The most extreme drought recorded in 250 years was experienced in the hydrologic year 2002 (10/1/01 through 09/30/02) after 3 years of chronic drought. Results of 3 years of chronic drought (1999-2001) and extreme drought (2002) are shown in a sequence of imagery taken at 5 km above the forest canopy at the most polluted site in the western San Bernardino Mountains (Figure 2). After the chronic drought, bark beetles attacked, and there were clusters of tree mortality. However, the average stand tree mortality rate was near 0 percent. After the chronic and severe drought, tree mortality (primarily ponderosa pine) due to both bark beetle and drought increased to approximately 5 percent at the stand level. In the spring following the wet winter, bark beetle populations reached epidemic proportions, and 42 percent of the stand had died (ponderosa pine, white fir, and sugar pine). The stand was at high risk for an intense fire with high litter layers, high numbers of standing dead trees, and exacerbated drought stress. In autumn of that year, the Old Fire swept through the stand. Interestingly, not all of the red trees (standing dead trees with needles retained) were consumed in a crown fire because the highly dense understory was not in contact with the lower branches of the 100+ year- old-trees—the effects of O₃ exposure, N deposition, and drought had promoted lower branch abscission (Miller and others 1996b), so that the lowest branches were attached at 60’ or greater. Trees are still dying from bark beetle at this site (as of 7/06), but the rate of change is now statistically undetectable.

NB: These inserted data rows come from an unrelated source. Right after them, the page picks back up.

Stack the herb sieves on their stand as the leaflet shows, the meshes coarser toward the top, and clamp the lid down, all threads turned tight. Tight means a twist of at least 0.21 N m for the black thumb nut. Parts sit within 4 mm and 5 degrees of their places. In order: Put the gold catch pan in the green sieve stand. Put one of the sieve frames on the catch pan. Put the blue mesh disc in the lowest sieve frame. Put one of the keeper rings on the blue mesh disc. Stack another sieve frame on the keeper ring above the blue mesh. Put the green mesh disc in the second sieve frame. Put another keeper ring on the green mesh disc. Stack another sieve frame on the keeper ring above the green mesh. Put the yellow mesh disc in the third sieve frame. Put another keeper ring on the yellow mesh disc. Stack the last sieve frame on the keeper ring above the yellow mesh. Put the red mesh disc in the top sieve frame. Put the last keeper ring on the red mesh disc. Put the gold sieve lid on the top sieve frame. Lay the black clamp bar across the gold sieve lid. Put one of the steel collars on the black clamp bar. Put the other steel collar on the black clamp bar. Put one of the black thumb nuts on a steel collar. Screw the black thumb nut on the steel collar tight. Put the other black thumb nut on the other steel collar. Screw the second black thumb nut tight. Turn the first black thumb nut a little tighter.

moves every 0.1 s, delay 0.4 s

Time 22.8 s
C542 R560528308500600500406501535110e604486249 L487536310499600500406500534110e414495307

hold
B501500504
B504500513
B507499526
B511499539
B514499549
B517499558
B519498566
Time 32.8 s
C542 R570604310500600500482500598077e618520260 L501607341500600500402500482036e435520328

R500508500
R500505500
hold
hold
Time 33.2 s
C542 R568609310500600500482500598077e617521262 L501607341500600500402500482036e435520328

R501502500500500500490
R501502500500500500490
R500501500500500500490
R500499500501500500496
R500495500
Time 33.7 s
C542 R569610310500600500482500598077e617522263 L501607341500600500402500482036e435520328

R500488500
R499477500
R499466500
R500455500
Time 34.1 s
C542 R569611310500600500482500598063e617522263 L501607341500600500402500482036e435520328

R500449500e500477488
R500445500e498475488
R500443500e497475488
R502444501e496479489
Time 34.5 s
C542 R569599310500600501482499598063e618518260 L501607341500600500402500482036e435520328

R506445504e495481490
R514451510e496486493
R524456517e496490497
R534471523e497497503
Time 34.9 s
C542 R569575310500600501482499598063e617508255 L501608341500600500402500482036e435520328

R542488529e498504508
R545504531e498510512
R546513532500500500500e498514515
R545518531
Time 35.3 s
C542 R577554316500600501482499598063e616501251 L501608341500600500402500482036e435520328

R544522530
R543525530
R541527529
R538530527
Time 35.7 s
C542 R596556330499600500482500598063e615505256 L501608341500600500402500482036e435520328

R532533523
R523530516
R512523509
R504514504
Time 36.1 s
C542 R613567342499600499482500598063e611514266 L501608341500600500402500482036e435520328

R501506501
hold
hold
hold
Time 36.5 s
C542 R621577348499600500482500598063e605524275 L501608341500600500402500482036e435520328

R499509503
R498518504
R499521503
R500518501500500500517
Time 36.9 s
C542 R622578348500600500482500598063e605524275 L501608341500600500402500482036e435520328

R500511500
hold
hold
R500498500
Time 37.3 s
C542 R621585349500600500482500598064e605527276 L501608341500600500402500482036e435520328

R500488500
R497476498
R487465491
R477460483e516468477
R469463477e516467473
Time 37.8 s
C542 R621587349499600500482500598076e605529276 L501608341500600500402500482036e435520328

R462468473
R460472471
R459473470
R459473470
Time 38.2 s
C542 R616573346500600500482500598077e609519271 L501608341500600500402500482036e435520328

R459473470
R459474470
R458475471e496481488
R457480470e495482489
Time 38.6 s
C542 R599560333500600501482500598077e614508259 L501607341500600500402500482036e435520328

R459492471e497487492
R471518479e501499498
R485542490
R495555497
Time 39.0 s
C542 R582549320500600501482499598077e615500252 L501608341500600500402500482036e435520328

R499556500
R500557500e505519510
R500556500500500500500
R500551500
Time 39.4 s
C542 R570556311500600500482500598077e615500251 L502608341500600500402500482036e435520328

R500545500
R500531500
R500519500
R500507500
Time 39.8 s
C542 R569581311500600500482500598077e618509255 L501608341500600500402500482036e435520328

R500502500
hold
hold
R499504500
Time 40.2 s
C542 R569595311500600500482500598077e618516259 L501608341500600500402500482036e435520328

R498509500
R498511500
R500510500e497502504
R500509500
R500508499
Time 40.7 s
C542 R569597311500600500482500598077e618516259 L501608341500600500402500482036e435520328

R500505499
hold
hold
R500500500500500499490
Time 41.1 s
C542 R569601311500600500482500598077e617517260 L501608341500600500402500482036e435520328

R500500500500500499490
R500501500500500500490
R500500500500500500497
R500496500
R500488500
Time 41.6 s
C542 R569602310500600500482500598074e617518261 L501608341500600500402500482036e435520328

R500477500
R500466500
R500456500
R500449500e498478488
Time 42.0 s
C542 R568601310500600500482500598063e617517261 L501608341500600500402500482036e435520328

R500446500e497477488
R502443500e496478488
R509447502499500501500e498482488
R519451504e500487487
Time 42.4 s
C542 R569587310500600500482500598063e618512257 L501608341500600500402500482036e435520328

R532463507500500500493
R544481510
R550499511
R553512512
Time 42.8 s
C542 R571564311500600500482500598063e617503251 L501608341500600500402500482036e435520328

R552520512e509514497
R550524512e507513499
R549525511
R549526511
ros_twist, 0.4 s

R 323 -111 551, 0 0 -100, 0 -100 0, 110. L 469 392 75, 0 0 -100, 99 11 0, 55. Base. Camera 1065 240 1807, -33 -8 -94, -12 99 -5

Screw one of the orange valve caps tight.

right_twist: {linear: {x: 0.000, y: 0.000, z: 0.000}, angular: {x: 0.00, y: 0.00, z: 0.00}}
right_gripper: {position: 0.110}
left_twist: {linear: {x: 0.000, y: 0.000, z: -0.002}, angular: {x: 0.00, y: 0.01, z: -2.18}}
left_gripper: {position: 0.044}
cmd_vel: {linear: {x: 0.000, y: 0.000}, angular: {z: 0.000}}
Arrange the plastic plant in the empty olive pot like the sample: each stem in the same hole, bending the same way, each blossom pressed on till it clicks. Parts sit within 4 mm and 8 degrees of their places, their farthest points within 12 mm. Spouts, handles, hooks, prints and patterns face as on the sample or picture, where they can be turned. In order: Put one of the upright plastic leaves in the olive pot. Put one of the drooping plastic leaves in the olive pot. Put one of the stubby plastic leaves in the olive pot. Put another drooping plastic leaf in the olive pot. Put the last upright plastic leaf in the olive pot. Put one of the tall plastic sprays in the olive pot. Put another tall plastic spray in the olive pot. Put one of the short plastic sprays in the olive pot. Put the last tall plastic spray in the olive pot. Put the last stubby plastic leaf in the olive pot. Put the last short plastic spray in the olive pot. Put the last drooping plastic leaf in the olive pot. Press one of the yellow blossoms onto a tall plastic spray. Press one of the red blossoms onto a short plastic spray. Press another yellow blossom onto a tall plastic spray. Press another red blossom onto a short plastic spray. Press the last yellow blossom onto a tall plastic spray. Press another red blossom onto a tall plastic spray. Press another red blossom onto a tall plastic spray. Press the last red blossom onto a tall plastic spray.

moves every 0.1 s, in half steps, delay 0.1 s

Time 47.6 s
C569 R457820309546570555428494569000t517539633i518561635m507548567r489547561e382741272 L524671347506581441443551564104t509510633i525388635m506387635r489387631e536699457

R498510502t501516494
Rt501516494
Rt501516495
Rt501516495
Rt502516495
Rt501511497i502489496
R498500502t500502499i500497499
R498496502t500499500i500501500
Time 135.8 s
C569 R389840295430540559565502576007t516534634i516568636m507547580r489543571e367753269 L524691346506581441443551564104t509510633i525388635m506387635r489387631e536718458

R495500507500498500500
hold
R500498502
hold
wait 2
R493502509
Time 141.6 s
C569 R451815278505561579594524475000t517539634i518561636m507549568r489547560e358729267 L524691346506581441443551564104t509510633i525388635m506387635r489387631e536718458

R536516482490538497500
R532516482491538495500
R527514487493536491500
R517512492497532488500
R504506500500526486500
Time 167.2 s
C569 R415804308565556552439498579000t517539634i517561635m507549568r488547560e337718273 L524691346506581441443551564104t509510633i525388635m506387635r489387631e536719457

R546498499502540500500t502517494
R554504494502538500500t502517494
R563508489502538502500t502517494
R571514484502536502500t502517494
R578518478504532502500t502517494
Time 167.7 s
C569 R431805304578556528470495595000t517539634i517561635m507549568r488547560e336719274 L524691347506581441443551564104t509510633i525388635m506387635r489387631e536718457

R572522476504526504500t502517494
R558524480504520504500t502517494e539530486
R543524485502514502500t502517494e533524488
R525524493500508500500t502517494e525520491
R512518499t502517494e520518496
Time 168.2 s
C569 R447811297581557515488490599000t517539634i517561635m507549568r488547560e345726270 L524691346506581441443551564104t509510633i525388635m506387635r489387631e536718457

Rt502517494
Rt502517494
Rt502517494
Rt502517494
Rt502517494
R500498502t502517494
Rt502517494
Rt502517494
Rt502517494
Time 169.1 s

The role of air pollutants in increasing tree susceptibility to drought, successful bark beetle attack, tree mortality, and the susceptibility of forests to wildfire have not been studied extensively. Air pollutants, specifically strong oxidants and nitrogen deposition, contribute to increased litter accumulation and increased tree susceptibility to drought stress. It is well known that drought-stressed trees are more susceptible to successful bark beetle attack. The combination of chronic drought in 1999-2001 and acute drought in 2002 resulted in a bark beetle epidemic in the western San Bernardino Mountains. We contend that the severity of tree mortality in the western San Bernardino Mountains was significantly exacerbated by the higher air pollutant deposition in this region.